Hercog began her season at the Australian Open. In the first round, she was up against 25th seed Alizé Cornet. Hercog retired trailing 1–0 due to a shoulder injury.

Hercog made her comeback during the clay-court season at the Morocco Open. In the first round, she upset Zhang Shuai 6–2, 6–2. In the second round, she defeated Alison Van Uytvanck 6–1, 6–4. Hercog was then stopped in the quarterfinals by eventual champion María Teresa Torró Flor in two tie-breakers. At the Portugal Open, she beat Stefanie Vögele in the first round. In the second round, she upset sixth seed Lucie Šafářová. Hercog lost in the quarterfinals to top seed and eventual champion, Carla Suárez Navarro. Seeded sixth for qualifying at the Italian Open, Hercog lost in the first round of qualifying to Belinda Bencic. Her final tournament before the French Open was the Nürnberger Versicherungscup. In the first round, she upset third seed Klára Koukalová in three sets. In the second round, Hercog lost to Karin Knapp. At the French Open, she defeated Jana Čepelová in the first round In the second round, Hercog was defeated by 15th seed Sloane Stephens 6–1, 6–3.

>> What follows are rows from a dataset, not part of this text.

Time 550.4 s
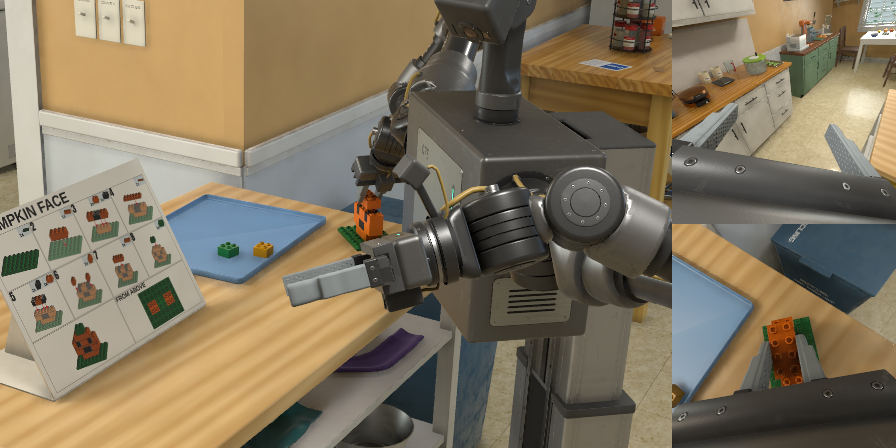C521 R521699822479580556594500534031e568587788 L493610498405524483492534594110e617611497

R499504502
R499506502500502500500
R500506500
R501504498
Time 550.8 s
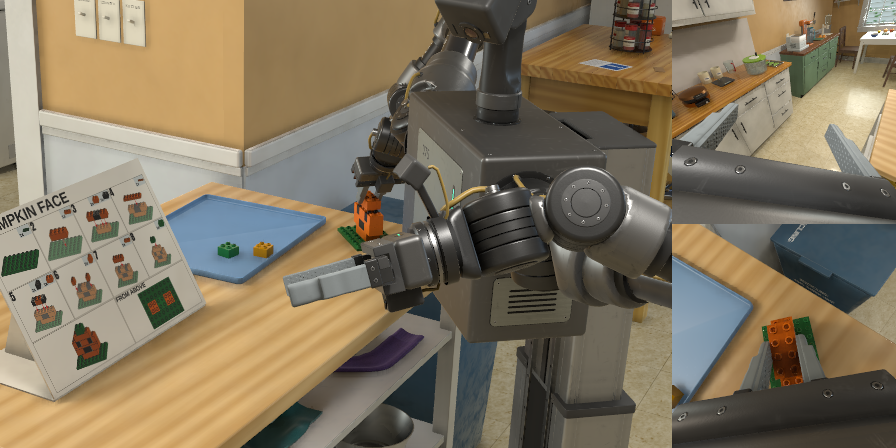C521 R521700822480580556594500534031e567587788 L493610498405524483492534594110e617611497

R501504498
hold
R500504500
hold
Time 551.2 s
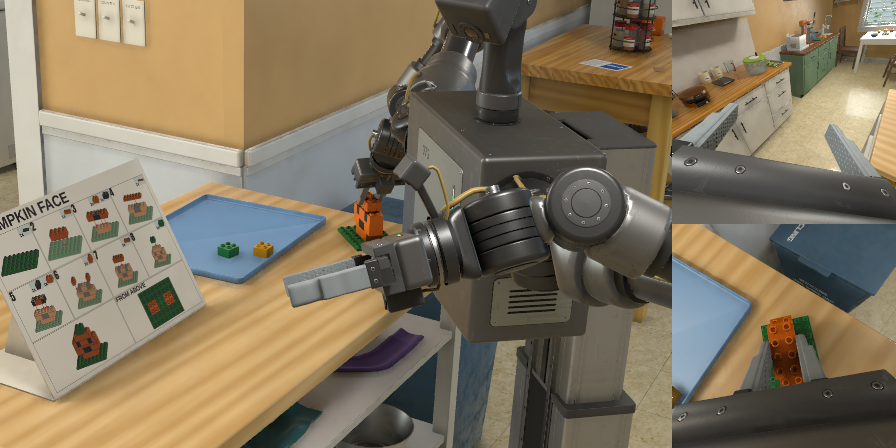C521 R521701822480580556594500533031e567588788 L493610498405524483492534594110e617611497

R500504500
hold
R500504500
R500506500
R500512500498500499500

Hercog played only one grass-court tournament before Wimbledon. She lost in the first round at Rosmalen to sixth seed Kirsten Flipkens. At Wimbledon, she won her first round match over Paula Ormaechea. In the second round, she was defeated by 23rd seed Lucie Šafářová.

After Wimbledon, Hercog competed at the first edition of the Bucharest Open. Seeded eighth in the draw, she defeated Anna Tatishvili in the first round. In the second round, she beat Katarzyna Piter. In the quarterfinals, Hercog lost to Monica Niculescu. Seeded eighth at the Swedish Open, she lost in the first round to Dinah Pfizenmaier.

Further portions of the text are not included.